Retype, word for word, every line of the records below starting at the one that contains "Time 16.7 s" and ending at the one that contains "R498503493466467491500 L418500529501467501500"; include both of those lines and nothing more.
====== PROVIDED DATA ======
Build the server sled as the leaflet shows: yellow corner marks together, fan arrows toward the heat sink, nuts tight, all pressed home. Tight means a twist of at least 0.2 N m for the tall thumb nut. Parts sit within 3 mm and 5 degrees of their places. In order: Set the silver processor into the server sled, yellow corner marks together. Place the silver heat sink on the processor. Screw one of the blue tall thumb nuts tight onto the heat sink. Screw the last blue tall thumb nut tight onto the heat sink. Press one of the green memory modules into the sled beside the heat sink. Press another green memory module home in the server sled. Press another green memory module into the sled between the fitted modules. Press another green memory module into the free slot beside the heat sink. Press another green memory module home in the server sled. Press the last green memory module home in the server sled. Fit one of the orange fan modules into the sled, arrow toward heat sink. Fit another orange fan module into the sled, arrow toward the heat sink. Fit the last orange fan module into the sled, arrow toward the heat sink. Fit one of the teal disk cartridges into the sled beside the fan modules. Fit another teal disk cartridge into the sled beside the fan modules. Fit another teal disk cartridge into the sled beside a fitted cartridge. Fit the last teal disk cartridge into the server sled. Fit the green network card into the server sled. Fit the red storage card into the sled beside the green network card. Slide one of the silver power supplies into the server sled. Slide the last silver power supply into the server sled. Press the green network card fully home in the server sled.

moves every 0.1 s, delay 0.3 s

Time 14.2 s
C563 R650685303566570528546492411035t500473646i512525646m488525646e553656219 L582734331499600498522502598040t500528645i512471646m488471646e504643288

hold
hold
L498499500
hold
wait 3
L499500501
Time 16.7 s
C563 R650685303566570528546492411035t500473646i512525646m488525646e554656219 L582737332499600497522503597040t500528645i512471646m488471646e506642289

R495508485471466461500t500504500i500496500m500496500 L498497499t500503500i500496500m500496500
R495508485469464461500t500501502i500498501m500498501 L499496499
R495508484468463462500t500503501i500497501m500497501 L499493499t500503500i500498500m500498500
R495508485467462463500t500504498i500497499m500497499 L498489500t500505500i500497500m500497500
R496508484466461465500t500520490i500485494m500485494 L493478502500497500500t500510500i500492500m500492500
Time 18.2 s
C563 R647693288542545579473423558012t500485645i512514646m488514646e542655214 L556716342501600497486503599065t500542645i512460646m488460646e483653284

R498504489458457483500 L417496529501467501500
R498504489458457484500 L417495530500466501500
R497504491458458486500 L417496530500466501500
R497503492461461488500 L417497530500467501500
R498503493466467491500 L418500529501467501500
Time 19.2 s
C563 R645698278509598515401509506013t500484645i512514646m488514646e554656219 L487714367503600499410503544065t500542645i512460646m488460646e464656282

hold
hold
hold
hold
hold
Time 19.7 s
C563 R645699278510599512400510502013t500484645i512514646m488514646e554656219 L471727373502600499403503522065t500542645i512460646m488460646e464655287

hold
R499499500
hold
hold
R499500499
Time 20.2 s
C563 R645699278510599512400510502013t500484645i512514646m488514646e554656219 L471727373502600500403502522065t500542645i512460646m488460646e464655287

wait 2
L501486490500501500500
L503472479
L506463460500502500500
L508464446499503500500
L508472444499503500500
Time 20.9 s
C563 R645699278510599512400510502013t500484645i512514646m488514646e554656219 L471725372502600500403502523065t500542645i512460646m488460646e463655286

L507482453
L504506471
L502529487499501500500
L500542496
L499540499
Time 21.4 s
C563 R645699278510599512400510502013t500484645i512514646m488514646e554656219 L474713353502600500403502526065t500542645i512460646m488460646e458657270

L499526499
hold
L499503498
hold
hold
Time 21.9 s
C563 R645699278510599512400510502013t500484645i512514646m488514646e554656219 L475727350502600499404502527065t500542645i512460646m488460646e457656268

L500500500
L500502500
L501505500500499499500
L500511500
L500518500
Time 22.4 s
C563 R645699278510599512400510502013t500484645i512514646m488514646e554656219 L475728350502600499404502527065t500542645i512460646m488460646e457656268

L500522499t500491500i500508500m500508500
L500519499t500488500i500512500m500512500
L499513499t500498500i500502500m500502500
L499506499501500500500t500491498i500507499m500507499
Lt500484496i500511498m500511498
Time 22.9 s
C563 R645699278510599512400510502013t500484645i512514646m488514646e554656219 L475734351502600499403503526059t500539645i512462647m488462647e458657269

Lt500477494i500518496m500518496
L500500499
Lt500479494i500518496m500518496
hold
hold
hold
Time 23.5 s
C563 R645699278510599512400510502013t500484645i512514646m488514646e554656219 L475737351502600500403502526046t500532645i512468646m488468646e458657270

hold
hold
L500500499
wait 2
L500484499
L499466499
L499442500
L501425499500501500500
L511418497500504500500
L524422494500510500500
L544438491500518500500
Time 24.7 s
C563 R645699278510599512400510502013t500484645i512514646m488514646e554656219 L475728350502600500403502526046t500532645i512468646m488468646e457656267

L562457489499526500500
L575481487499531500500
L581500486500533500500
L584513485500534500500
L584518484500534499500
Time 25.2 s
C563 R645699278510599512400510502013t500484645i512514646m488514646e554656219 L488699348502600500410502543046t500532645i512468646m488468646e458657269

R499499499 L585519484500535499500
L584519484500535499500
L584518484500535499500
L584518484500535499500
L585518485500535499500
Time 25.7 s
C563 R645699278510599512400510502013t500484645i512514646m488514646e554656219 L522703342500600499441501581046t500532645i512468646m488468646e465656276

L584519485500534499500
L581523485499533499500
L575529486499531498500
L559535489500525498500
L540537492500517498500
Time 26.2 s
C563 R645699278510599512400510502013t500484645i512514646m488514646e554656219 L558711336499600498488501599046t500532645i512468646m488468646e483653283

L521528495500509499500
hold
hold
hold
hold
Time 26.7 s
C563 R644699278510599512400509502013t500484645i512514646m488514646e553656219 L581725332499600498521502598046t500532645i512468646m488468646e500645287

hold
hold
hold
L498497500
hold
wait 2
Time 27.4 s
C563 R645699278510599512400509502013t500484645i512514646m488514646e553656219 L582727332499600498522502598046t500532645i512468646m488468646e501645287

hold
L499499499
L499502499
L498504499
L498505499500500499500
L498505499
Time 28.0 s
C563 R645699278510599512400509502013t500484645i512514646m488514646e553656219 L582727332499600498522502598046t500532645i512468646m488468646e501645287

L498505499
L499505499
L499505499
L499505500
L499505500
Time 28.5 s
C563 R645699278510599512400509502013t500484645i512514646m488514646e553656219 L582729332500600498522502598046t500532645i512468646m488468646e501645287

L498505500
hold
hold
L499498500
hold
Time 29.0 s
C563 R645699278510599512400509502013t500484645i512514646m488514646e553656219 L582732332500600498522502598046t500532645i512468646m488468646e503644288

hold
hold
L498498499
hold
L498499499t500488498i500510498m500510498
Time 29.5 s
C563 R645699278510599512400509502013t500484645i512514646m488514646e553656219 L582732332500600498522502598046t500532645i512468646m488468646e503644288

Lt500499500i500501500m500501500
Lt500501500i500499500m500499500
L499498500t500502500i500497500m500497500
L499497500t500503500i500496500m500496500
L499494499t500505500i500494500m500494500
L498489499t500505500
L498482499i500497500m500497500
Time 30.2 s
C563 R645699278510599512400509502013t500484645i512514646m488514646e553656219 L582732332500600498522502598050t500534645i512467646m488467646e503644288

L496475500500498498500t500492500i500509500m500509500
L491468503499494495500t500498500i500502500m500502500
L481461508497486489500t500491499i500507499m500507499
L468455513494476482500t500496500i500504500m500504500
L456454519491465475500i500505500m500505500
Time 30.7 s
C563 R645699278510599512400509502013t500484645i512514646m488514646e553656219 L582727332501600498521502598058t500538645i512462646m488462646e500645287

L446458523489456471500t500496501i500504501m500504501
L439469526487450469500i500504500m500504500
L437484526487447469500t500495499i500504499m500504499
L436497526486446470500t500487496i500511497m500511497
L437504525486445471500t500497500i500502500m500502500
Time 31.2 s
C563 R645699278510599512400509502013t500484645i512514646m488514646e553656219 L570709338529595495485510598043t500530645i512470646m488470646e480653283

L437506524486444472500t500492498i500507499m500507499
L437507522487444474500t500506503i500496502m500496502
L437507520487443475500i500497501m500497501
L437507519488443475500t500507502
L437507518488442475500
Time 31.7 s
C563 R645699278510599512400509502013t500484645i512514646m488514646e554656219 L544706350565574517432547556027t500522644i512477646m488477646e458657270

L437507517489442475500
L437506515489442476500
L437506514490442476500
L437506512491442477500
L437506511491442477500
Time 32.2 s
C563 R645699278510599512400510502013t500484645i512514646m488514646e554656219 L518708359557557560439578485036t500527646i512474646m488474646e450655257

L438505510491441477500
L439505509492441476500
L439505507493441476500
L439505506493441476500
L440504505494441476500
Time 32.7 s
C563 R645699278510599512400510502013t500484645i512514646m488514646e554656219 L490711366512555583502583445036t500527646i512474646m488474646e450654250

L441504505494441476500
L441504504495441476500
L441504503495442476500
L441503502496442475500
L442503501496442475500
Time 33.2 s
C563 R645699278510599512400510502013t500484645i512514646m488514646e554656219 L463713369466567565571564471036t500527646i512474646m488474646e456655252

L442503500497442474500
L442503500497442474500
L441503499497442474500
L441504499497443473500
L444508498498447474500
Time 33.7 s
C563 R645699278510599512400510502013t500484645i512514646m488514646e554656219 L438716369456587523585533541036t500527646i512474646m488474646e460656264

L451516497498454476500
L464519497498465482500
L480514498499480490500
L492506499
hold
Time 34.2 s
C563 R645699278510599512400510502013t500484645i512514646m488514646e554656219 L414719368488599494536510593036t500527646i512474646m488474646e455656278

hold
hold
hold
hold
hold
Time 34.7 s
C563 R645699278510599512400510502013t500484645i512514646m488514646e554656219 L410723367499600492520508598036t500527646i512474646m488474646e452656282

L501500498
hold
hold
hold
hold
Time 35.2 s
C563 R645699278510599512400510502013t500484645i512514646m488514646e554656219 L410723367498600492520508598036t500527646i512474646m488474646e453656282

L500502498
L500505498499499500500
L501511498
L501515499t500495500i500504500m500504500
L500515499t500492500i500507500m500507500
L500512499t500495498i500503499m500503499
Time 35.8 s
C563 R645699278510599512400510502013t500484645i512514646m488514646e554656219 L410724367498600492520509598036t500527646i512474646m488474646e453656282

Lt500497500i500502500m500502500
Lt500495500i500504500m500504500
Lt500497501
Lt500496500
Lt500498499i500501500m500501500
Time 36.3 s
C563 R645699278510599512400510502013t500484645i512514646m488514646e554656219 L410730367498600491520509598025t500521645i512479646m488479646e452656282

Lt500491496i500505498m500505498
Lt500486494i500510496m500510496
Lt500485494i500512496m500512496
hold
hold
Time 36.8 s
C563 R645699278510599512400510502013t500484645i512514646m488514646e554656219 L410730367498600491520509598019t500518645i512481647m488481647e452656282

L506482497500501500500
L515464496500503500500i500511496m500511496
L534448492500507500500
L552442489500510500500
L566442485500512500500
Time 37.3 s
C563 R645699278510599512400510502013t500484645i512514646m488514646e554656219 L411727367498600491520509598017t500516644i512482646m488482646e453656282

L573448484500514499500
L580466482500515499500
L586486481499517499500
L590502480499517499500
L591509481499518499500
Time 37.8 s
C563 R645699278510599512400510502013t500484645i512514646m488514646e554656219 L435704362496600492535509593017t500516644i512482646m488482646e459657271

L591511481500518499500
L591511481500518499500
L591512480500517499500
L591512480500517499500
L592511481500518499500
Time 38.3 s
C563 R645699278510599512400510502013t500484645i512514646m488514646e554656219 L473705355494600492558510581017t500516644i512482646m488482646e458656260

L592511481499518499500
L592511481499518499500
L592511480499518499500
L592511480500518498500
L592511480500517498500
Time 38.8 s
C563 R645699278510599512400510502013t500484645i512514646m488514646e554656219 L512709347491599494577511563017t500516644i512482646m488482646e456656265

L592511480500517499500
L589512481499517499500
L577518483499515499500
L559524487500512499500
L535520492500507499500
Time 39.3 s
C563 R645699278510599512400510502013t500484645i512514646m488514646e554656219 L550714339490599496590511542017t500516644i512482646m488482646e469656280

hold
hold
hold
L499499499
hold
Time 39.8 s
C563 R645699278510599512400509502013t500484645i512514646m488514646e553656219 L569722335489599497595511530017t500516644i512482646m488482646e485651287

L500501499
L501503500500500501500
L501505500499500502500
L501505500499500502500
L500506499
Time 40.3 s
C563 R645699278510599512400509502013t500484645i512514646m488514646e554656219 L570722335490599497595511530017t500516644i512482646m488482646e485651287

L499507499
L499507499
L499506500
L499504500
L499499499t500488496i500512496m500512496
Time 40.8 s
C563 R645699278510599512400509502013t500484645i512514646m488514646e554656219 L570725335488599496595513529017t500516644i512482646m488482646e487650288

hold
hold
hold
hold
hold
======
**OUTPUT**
Time 16.7 s
C563 R650685303566570528546492411035t500473646i512525646m488525646e554656219 L582737332499600497522503597040t500528645i512471646m488471646e506642289

R495508485471466461500t500504500i500496500m500496500 L498497499t500503500i500496500m500496500
R495508485469464461500t500501502i500498501m500498501 L499496499
R495508484468463462500t500503501i500497501m500497501 L499493499t500503500i500498500m500498500
R495508485467462463500t500504498i500497499m500497499 L498489500t500505500i500497500m500497500
R496508484466461465500t500520490i500485494m500485494 L493478502500497500500t500510500i500492500m500492500
Time 18.2 s
C563 R647693288542545579473423558012t500485645i512514646m488514646e542655214 L556716342501600497486503599065t500542645i512460646m488460646e483653284

R498504489458457483500 L417496529501467501500
R498504489458457484500 L417495530500466501500
R497504491458458486500 L417496530500466501500
R497503492461461488500 L417497530500467501500
R498503493466467491500 L418500529501467501500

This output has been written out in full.